Good Joel Barlow: if only his poetical talents had been capacious as his heart! For the next five years I stay’d in Paris, completing my schooling in the Lycée, in the avenues of the Terror, on the margins of Mme de Staël’s salon, and — he being, as always, good as his word—chez Barlow, once “Ruthy” had settled in.

Anne Louise Germaine Necker, Baronne de Staël-Holstein, ten years my senior, was 24 when I first met her, that afternoon. She was no beauty, excepting her great brown eyes & her bosoms creamy as ripe Brie; but she was possest of wondrous energy, knowledgeability, & wit, and seem’d to me the embodiment of what was most appealing in the French liberal aristocracy. Her father (who had arranged the French financing of the American war) was unendingly wealthy. Her mother had been young Gibbon’s mistress and might have been his wife, had not Rousseau disapproved of Gibbon’s early literary style. At 20 Germaine had married the Swedish minister to France, Baron de Staël, & publisht anonymously her 1st novel, Sophie. By the time I met her she had brot out in addition her Lettres sur les écrits et le caractère de J.-J. Rousseau & an unfortunate tragedy, Jeanne Grey. The Revolution at that point (that is, the reforms imposed upon Louis XVI by the National Assembly) was much to her liking, as it was to Barlow’s: liberal, atheistic, constitutionary, at once “enlighten’d” &—a term I heard for the 1st time that afternoon in this particular usage—romantique. She was thick with the Moderates: Talleyrand, Joucourt, Narbonne. This last (the Baron was complaisant) had become her 1st serious lover, who by year’s end would get her with her 2nd child, the 1st to live.

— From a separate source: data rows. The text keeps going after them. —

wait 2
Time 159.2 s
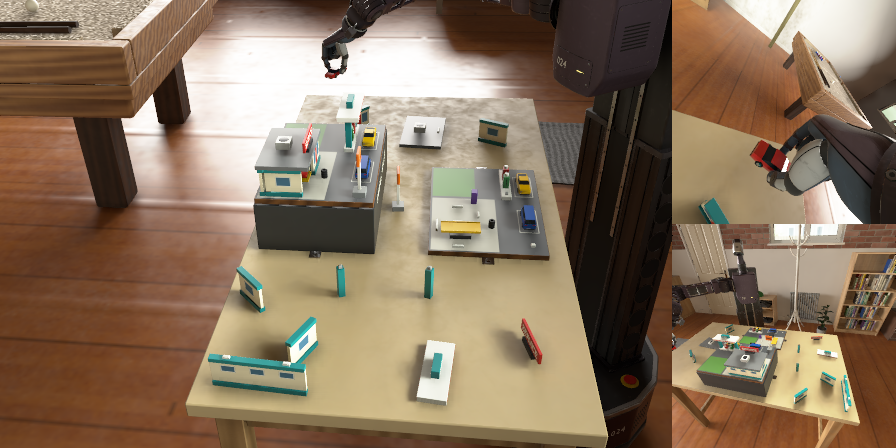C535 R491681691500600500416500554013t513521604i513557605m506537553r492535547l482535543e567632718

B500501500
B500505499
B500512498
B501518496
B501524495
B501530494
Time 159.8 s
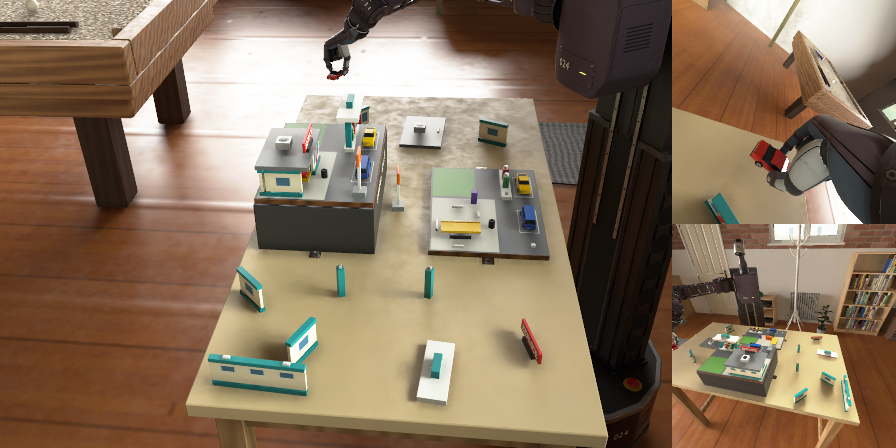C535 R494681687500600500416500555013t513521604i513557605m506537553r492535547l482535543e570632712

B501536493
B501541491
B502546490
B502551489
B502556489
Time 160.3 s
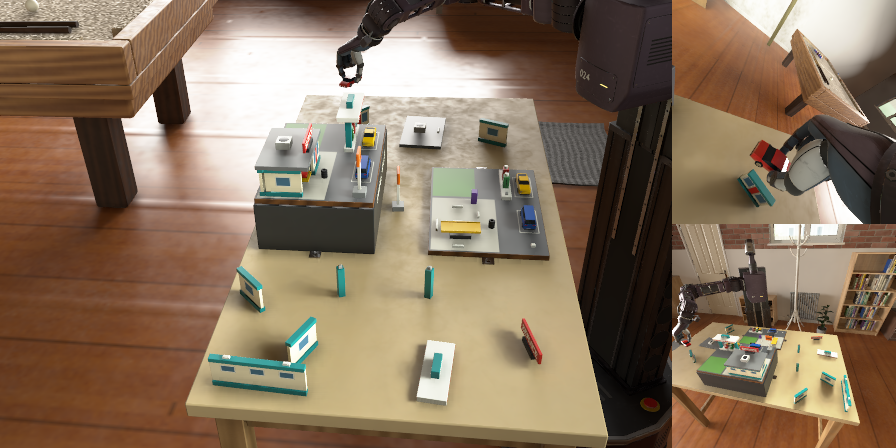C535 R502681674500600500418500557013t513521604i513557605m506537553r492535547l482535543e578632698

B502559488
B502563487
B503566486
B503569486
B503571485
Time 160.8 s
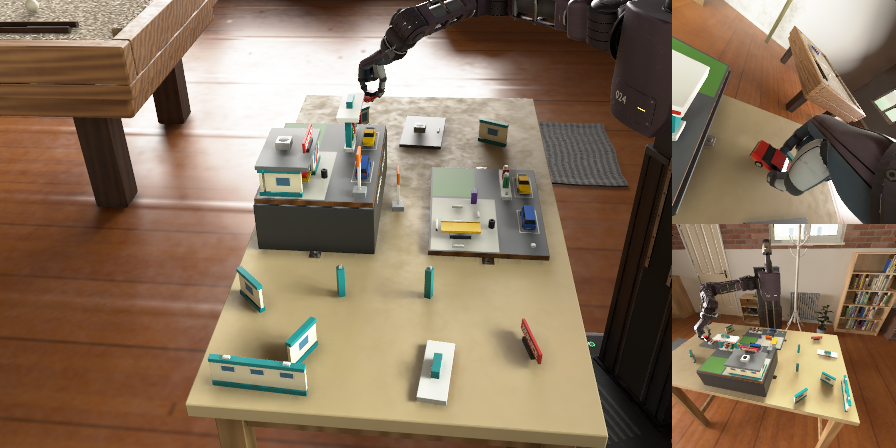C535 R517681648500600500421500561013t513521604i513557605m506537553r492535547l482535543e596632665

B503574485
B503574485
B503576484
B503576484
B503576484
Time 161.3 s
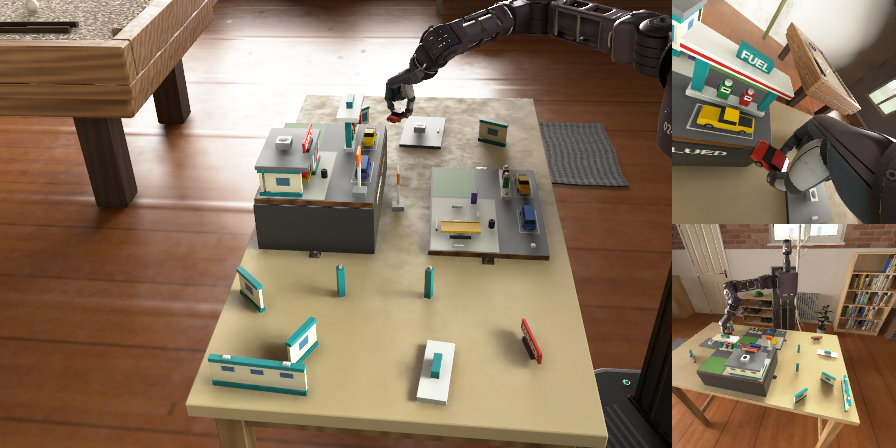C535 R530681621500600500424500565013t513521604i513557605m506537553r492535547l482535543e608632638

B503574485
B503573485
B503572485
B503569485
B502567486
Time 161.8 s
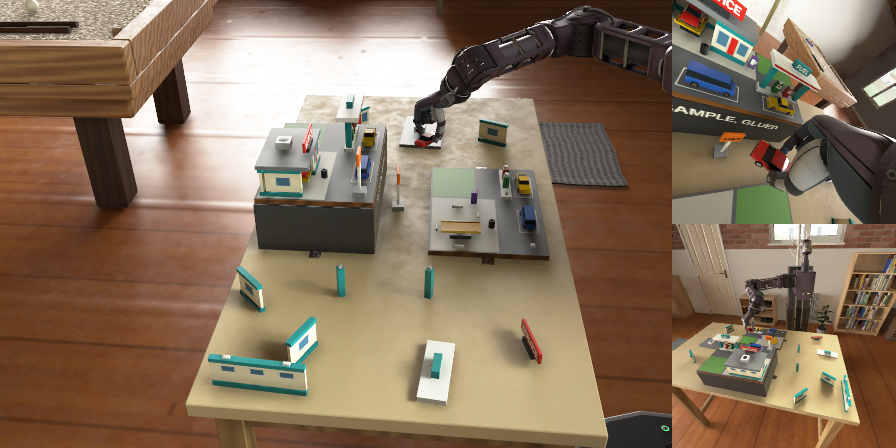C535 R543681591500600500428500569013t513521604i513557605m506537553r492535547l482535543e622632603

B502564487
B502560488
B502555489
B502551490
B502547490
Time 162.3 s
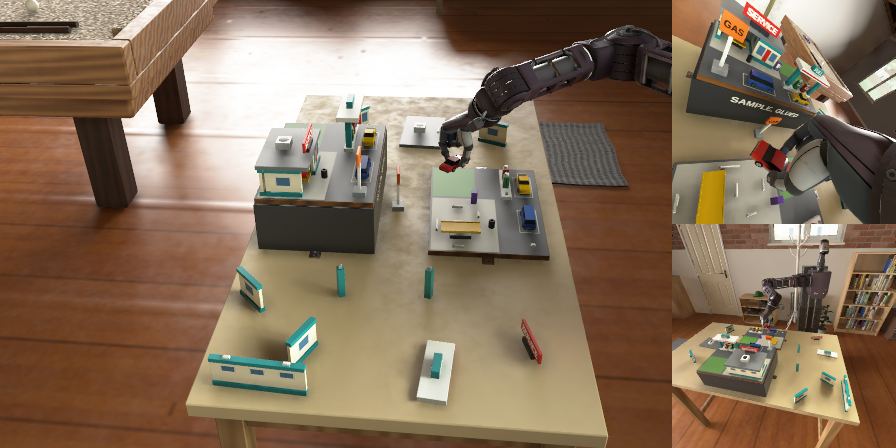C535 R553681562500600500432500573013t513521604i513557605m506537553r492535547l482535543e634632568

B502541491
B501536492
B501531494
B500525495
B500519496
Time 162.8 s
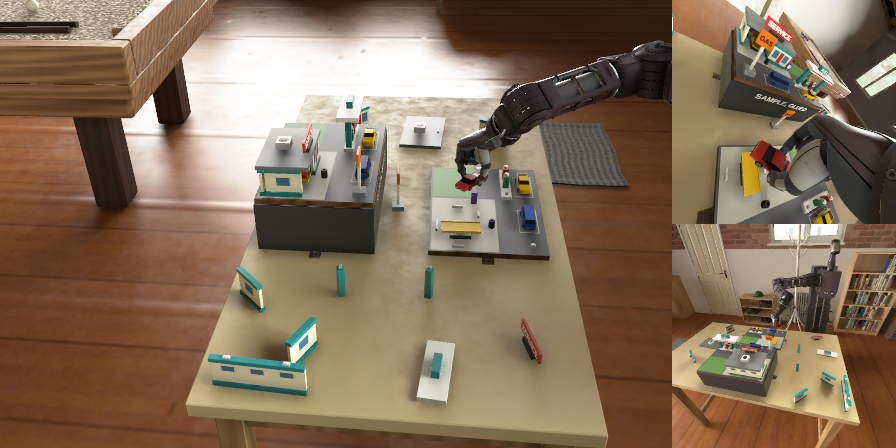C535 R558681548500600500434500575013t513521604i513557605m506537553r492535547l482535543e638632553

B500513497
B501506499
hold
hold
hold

She liked my father — I mean the man who had represented himself to her, to her own father, & to Barlow as Henry Burlingame IV. She call’d him, & me, américain… Indeed, she spoke of him in the same breath with the late “Monsieur Franklin,” as entrepreneurs de la révolution! “We” were, she declared, l’avant-garde du genre humain.

My protest — restrain’d indeed, considering my feelings — that I did not regard myself as a citizen of anyplace, much pleased her: To be sure, she said, “our kind” are citizens of the world: but the new idea of political nationality, much in vogue since “our revolution,” was in her opinion the wave of the future, & not to be snift at. For my observation that, whatever his talents as diplomatist or spy, my father had been less than exemplary as a husband & parent, she took me spiritedly to task. Quite aside from such possibilities as that my father’s secret & dangerous work might truly have made a proper family life out of the question, despite his best efforts; that he himself might have been heartbroken at the deceptions & disguises he was forced to; that he might have been acting in our best interests, given for example our value as hostages to his adversaries — had I not consider’d the possibility that he had simply outgrown his wife? Or that his enemies had forged those cruel letters of invitation & promist reunion? In any case, was I still child enough not to forgive parental negligence in one whose gifts were, of their kind, comparable to Gibbon’s or Rousseau’s?